By embracing the cliches and dissolving the narrative to the extent the films play out like a lucid nightmare, Cattet and Forzani managed to breathe new life into a genre close to three decades after its last creative success. With this film drawing critical acclaim, other filmmakers in the arthouse looked to the genre and its cliches for inspiration. If nothing else, this minor giallo resurgence is a rare example of a dormant genre being revitalized by accepting solely the platitudes that come with it.

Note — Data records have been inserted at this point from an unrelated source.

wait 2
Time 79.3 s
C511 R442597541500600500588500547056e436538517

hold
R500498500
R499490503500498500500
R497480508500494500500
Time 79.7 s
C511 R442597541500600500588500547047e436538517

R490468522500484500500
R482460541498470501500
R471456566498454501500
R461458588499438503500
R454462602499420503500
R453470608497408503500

Although it could be argued that the setting is incidental and that there is a stronger influence from Brian De Palma’s Blow-Out, Peter Strickland’s Berberian Sound Studio for instance was still more successful than Amer in conveying giallo and exploitation movie cliches to an arthouse crowd. Even more impressively, it manages this by keeping anything recognizable off-screen, communicating only via sound effects. The premise of the film is simple; an uptight British sound designer (played by Toby Jones) is hired to work on an Italian exploitation movie, the fantastically named The Equestrian Vortex. Over the process of working on the movie and not being able to communicate due to the language barrier, he slowly starts to lose the grip on reality, with the film increasingly regressing into a dream-like state where everything exists only as a genre hallmark; English voices are very noticeably dubbed into Italian, for example.

(The Editor: 2014)

Like Amer, the film exists less as a bona-fide entry into the genre so much as a treatise on filmmaking; the initial focus is on the techniques used to record the sound for the movies, which gives the audience a deeper understanding as to how to piece the narrative together when it becomes non-linear in the third act. By using recognizable genre elements, these resurgent giallo films are actually helping more horror-inclined audiences appreciate the loose structures favored by the arthouse, while helping make arthouse audiences more appreciative of joyous cinematic trash.

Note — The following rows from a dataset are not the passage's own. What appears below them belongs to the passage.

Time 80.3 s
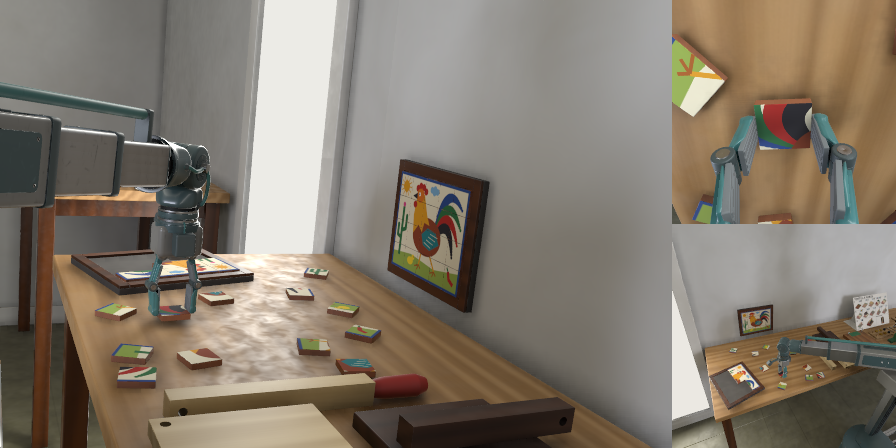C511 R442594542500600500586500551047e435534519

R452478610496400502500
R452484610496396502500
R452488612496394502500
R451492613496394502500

Taking this awareness of cliches to their most ludicrous extremes, 2014 Midnight Madness entry The Editor takes the new-found cine-literate knowledge of giallo among independent filmmakers and uses it as a backdrop for a genre parody. As with blaxploitation and Black Dynamite, no awareness of the genre is needed to understand what specifically is being parodied, although the more knowledge you possess, the more dense with in-jokes it becomes. Although with no likelihood of crossing over to mainstream acceptance, it represents the point where giallo in-jokes fall back in favor with the horror movie crowd instead of just the movie nerds in the arthouse. Just a cursory glance at the cast, including Udo Kier and Laurence R. Harvey (star of the two Human Centipede sequels) is a clear indication that giallo has now gone full circle and that by embracing parody as opposed to analyzing cliches, the genre is now back to its exploitation roots and will begin receding from any form of critical acclaim it has started to accumulate.

Only a successful and “arty” film in the genre’s style from an acclaimed filmmaker can turn the tide, but when its a remake of the most beloved giallo film, surely it is a signifier that originality and creativity is dormant in the genre once again.